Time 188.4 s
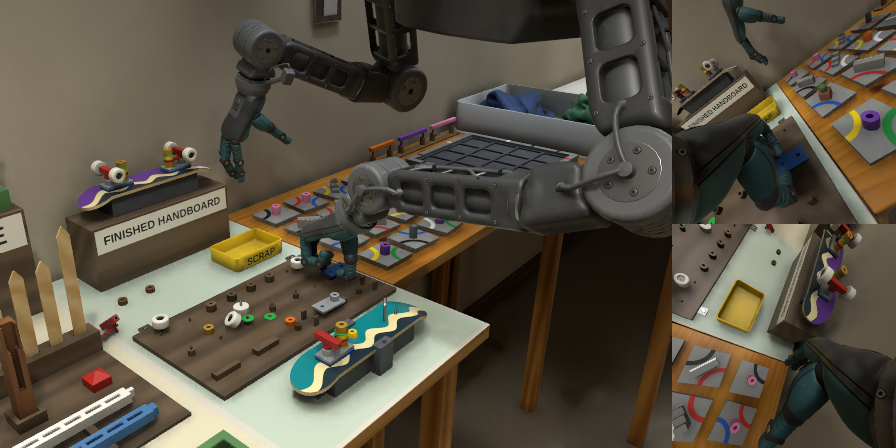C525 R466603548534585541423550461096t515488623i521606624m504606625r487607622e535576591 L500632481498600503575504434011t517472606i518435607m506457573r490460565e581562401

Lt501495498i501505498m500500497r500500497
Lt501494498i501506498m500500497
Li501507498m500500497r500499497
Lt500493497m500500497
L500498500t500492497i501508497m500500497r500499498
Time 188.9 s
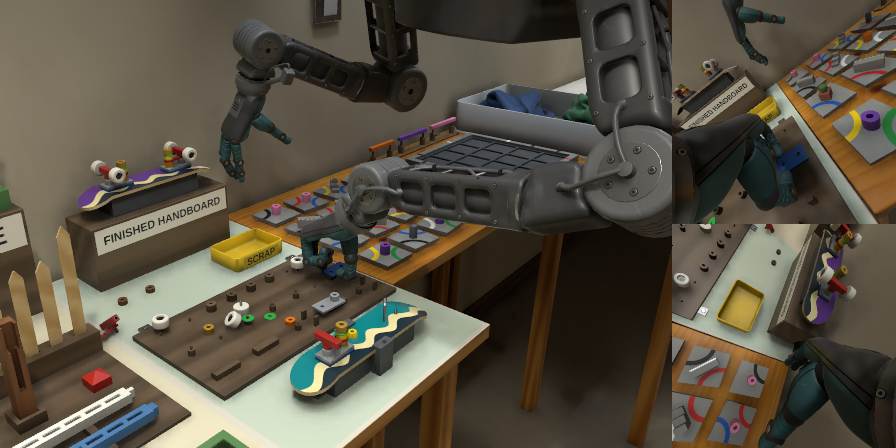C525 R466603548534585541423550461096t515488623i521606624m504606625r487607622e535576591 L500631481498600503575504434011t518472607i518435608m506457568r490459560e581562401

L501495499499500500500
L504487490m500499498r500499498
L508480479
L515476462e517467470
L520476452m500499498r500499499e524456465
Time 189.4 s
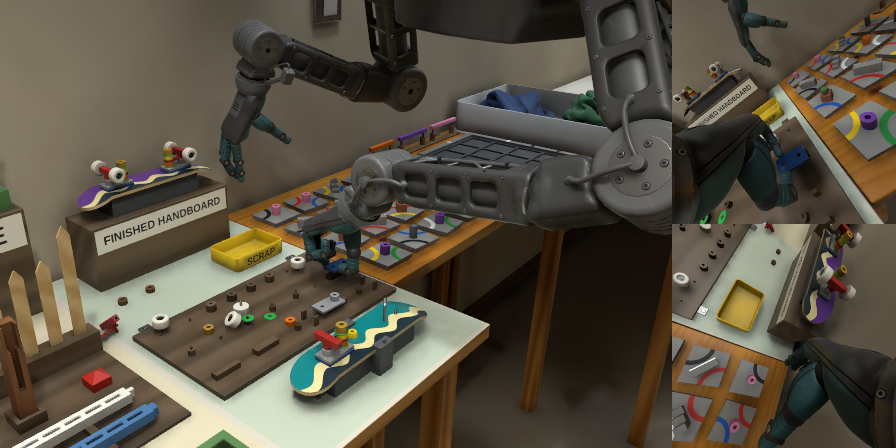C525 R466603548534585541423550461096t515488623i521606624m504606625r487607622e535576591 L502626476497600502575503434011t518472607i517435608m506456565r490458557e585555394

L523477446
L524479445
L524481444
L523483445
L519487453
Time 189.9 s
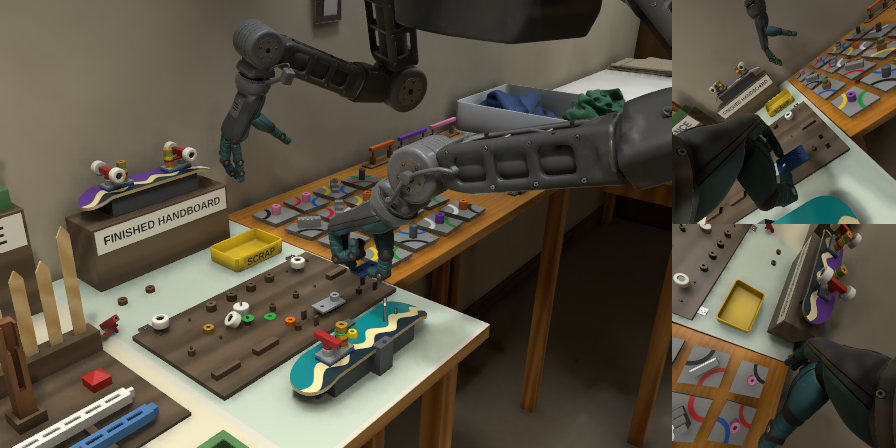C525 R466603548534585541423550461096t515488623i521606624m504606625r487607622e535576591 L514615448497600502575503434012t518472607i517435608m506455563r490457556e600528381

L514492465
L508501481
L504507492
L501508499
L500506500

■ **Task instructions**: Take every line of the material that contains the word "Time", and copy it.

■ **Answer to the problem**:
Time 188.4 s
Time 188.9 s
Time 189.4 s
Time 189.9 s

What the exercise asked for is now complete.